Despite health authorities urging Australians to carry on with their lives as normal after the outbreak of the coronavirus, businesses in Chinese-Australian communities in Melbourne have been feeling the pinch.
Restaurant owner Steven Zheng has seen a decline in business by more than 60 per cent over the past two weeks.
The Grain Asian Cafe in the Melbourne suburb of Box Hill, where more than 27 per cent of residents are Chinese-born, usually has a steady stream of loyal customers who come for the noodles, dumplings and Chinese milk tea.
But now Mr Zheng has had to tell his casual staff to consider looking for work elsewhere as shoppers avoid the area due to fear over the novel coronavirus outbreak.
“It feels like a lot of the hard work we’ve done in the past has just gone out the window,” he told SBS News.
“It was amazing how quickly people cleared out.”
More than 600 people have so far died of the new virus - all but two of them in China - and more than 31,000 have been infected worldwide.
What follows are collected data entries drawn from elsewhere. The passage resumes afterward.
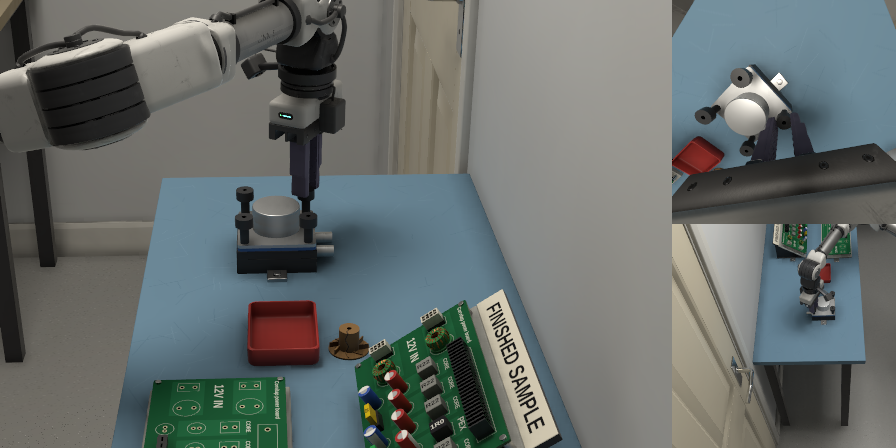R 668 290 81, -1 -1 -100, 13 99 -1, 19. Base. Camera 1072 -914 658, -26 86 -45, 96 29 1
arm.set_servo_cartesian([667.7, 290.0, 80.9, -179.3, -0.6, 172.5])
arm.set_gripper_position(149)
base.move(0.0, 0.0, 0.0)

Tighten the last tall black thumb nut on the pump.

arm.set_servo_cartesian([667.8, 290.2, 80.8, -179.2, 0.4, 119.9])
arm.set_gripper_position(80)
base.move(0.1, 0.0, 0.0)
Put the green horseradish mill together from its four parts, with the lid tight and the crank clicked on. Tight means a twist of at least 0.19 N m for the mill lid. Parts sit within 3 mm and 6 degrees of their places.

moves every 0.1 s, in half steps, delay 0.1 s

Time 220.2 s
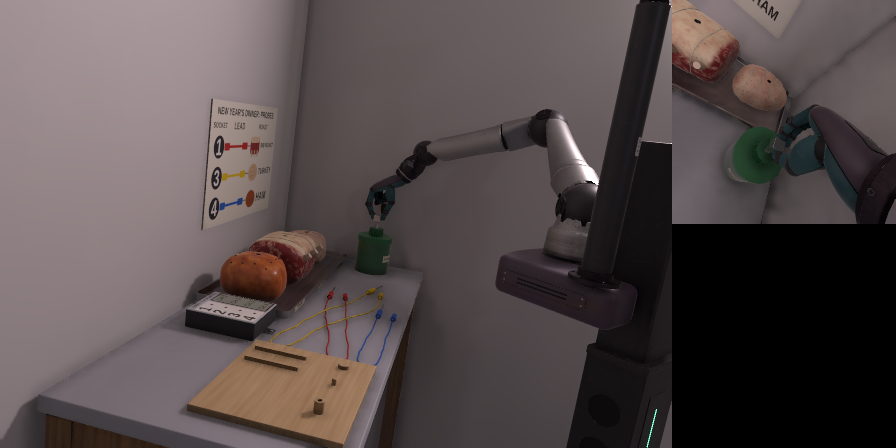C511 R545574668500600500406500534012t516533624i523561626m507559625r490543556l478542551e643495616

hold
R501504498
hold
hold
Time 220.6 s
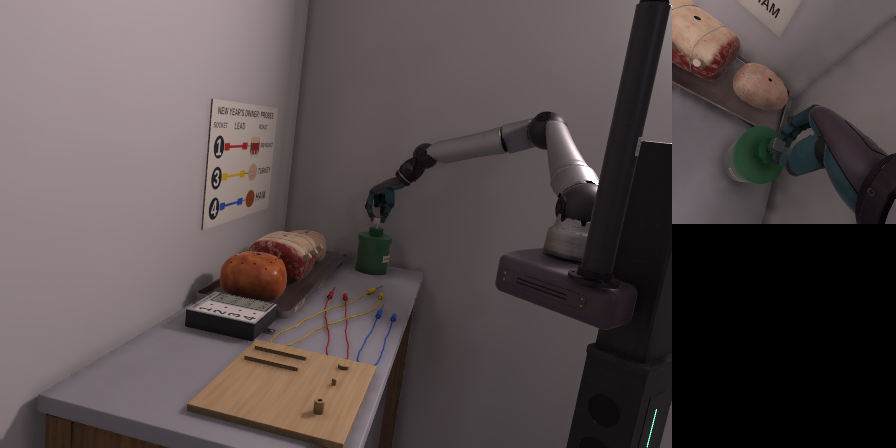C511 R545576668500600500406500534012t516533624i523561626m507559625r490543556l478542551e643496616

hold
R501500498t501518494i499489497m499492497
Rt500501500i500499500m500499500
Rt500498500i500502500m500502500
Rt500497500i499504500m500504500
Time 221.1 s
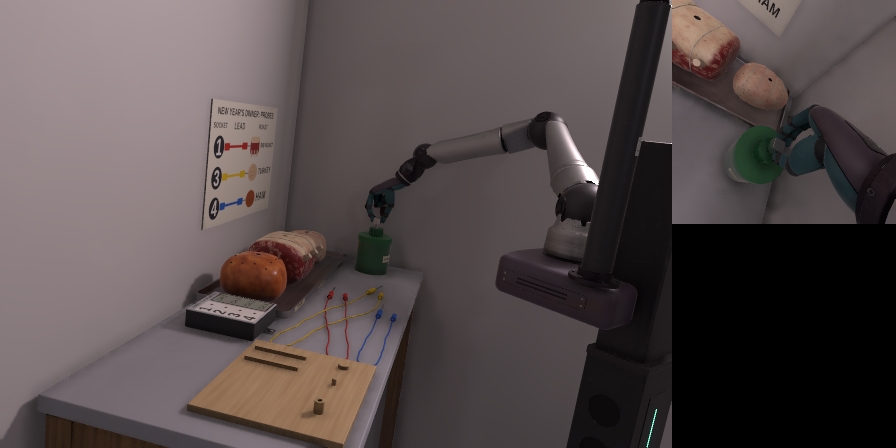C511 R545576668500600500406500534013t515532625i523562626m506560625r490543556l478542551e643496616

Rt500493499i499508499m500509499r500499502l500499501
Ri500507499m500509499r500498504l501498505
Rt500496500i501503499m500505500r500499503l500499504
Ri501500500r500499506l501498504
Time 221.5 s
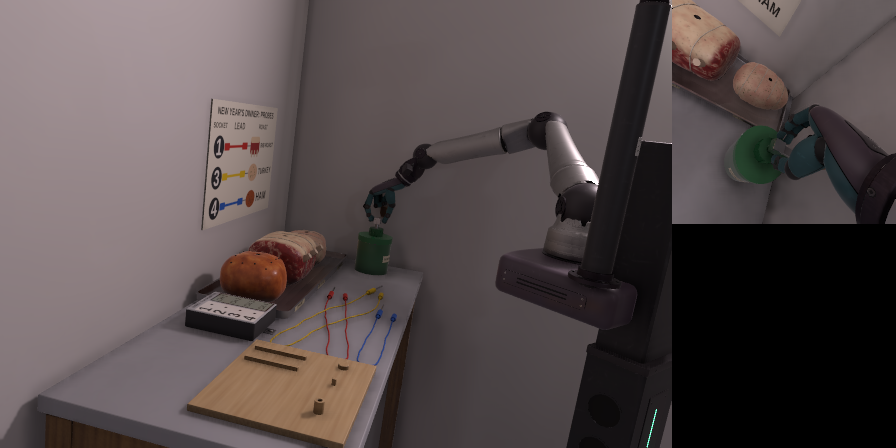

None of the 15 people found to have contracted the virus in Australia have died, but Mr Zheng said it’s rumours and misinformation about where and how the virus can be contracted that has pushed customers away from Chinese precincts, such as Box Hill.
“The last couple of weeks have been quite difficult. Box Hill used to be quite a vibrant place, but the issue with the coronavirus and the spread of rumours in the area in regards to people contracting it here ... has affected us dramatically,” he said.
“Staffing was an issue, people believed in the rumours and did not want to come to Box Hill. That includes spenders and also staff. So we had to close early on a few days.”
Richard Shi, another small business-owner in Box Hill, told SBS News business at his store, Sweet Kingdom, had also dropped by more than 40 per cent over the last two weeks, which translates into about $1,000 less per day.
“In the centre, you can see it’s basically empty when usually it’s chockers,” he said.
“There was a lot of people around, shopping, doing their business. But now if you look around there’s basically no one here.”
Mr Shi, who also blames “rumours” for the downturn in customers, said he was trying to avoid having to shut his doors early or cut staff but it was difficult.
“Everyone is doing it really, really hard,” he said.
“We need the support of our landlord, the local council, the government. Everyone has to work together on one goal, to bring it back to what it was.”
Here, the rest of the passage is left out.